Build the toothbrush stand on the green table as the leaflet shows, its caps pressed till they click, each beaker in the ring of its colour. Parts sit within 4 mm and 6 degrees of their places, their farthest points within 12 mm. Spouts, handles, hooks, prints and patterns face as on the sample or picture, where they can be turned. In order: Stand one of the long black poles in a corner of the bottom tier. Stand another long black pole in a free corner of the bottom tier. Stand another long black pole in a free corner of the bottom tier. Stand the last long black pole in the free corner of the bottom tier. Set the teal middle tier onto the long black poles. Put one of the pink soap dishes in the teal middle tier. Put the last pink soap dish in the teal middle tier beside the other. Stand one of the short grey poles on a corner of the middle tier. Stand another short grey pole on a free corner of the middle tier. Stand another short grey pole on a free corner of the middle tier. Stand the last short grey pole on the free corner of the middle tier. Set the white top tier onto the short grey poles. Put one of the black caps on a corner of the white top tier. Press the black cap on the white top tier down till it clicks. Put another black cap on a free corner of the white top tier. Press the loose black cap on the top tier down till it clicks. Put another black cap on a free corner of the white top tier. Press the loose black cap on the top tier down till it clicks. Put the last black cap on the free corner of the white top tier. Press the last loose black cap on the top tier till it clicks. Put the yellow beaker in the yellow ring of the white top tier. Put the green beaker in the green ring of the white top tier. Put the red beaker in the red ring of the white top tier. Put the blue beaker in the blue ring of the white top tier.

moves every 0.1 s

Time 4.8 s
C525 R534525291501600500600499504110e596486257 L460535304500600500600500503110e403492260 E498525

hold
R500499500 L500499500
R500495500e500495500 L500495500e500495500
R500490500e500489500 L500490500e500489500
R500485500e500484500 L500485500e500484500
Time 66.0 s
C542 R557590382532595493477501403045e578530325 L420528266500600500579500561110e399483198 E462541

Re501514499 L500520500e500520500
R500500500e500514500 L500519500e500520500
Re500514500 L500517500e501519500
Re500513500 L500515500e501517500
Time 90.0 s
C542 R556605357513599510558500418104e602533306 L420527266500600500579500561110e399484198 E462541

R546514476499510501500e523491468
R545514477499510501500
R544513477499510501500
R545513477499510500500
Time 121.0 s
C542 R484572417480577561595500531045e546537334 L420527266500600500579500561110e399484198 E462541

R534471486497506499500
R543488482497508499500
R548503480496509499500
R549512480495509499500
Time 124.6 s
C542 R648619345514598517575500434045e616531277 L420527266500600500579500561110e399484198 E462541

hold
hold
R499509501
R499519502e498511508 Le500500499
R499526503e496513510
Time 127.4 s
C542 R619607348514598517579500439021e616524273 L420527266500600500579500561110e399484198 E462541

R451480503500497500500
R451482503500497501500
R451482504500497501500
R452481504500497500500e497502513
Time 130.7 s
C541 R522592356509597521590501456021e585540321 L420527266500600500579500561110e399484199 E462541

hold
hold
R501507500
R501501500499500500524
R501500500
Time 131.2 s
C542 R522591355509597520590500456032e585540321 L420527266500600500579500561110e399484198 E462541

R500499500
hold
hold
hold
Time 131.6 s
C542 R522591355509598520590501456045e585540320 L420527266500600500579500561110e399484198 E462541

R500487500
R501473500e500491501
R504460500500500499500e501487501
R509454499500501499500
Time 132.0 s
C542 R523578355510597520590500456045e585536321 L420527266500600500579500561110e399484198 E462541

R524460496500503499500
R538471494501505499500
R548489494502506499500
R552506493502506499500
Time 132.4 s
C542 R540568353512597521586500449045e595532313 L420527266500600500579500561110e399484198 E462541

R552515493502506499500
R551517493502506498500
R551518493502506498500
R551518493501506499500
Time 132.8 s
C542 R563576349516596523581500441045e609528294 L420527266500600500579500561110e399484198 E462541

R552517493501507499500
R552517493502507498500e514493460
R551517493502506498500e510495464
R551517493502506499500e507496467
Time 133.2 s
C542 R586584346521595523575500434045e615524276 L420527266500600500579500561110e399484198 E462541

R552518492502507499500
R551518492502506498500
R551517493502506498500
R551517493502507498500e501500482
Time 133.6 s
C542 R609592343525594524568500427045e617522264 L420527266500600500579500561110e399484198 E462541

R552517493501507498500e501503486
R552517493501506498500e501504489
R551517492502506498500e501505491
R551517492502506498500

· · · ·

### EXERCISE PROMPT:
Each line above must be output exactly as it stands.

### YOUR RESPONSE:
Build the toothbrush stand on the green table as the leaflet shows, its caps pressed till they click, each beaker in the ring of its colour. Parts sit within 4 mm and 6 degrees of their places, their farthest points within 12 mm. Spouts, handles, hooks, prints and patterns face as on the sample or picture, where they can be turned. In order: Stand one of the long black poles in a corner of the bottom tier. Stand another long black pole in a free corner of the bottom tier. Stand another long black pole in a free corner of the bottom tier. Stand the last long black pole in the free corner of the bottom tier. Set the teal middle tier onto the long black poles. Put one of the pink soap dishes in the teal middle tier. Put the last pink soap dish in the teal middle tier beside the other. Stand one of the short grey poles on a corner of the middle tier. Stand another short grey pole on a free corner of the middle tier. Stand another short grey pole on a free corner of the middle tier. Stand the last short grey pole on the free corner of the middle tier. Set the white top tier onto the short grey poles. Put one of the black caps on a corner of the white top tier. Press the black cap on the white top tier down till it clicks. Put another black cap on a free corner of the white top tier. Press the loose black cap on the top tier down till it clicks. Put another black cap on a free corner of the white top tier. Press the loose black cap on the top tier down till it clicks. Put the last black cap on the free corner of the white top tier. Press the last loose black cap on the top tier till it clicks. Put the yellow beaker in the yellow ring of the white top tier. Put the green beaker in the green ring of the white top tier. Put the red beaker in the red ring of the white top tier. Put the blue beaker in the blue ring of the white top tier.

moves every 0.1 s

Time 4.8 s
C525 R534525291501600500600499504110e596486257 L460535304500600500600500503110e403492260 E498525

hold
R500499500 L500499500
R500495500e500495500 L500495500e500495500
R500490500e500489500 L500490500e500489500
R500485500e500484500 L500485500e500484500
Time 66.0 s
C542 R557590382532595493477501403045e578530325 L420528266500600500579500561110e399483198 E462541

Re501514499 L500520500e500520500
R500500500e500514500 L500519500e500520500
Re500514500 L500517500e501519500
Re500513500 L500515500e501517500
Time 90.0 s
C542 R556605357513599510558500418104e602533306 L420527266500600500579500561110e399484198 E462541

R546514476499510501500e523491468
R545514477499510501500
R544513477499510501500
R545513477499510500500
Time 121.0 s
C542 R484572417480577561595500531045e546537334 L420527266500600500579500561110e399484198 E462541

R534471486497506499500
R543488482497508499500
R548503480496509499500
R549512480495509499500
Time 124.6 s
C542 R648619345514598517575500434045e616531277 L420527266500600500579500561110e399484198 E462541

hold
hold
R499509501
R499519502e498511508 Le500500499
R499526503e496513510
Time 127.4 s
C542 R619607348514598517579500439021e616524273 L420527266500600500579500561110e399484198 E462541

R451480503500497500500
R451482503500497501500
R451482504500497501500
R452481504500497500500e497502513
Time 130.7 s
C541 R522592356509597521590501456021e585540321 L420527266500600500579500561110e399484199 E462541

hold
hold
R501507500
R501501500499500500524
R501500500
Time 131.2 s
C542 R522591355509597520590500456032e585540321 L420527266500600500579500561110e399484198 E462541

R500499500
hold
hold
hold
Time 131.6 s
C542 R522591355509598520590501456045e585540320 L420527266500600500579500561110e399484198 E462541

R500487500
R501473500e500491501
R504460500500500499500e501487501
R509454499500501499500
Time 132.0 s
C542 R523578355510597520590500456045e585536321 L420527266500600500579500561110e399484198 E462541

R524460496500503499500
R538471494501505499500
R548489494502506499500
R552506493502506499500
Time 132.4 s
C542 R540568353512597521586500449045e595532313 L420527266500600500579500561110e399484198 E462541

R552515493502506499500
R551517493502506498500
R551518493502506498500
R551518493501506499500
Time 132.8 s
C542 R563576349516596523581500441045e609528294 L420527266500600500579500561110e399484198 E462541

R552517493501507499500
R552517493502507498500e514493460
R551517493502506498500e510495464
R551517493502506499500e507496467
Time 133.2 s
C542 R586584346521595523575500434045e615524276 L420527266500600500579500561110e399484198 E462541

R552518492502507499500
R551518492502506498500
R551517493502506498500
R551517493502507498500e501500482
Time 133.6 s
C542 R609592343525594524568500427045e617522264 L420527266500600500579500561110e399484198 E462541

R552517493501507498500e501503486
R552517493501506498500e501504489
R551517492502506498500e501505491
R551517492502506498500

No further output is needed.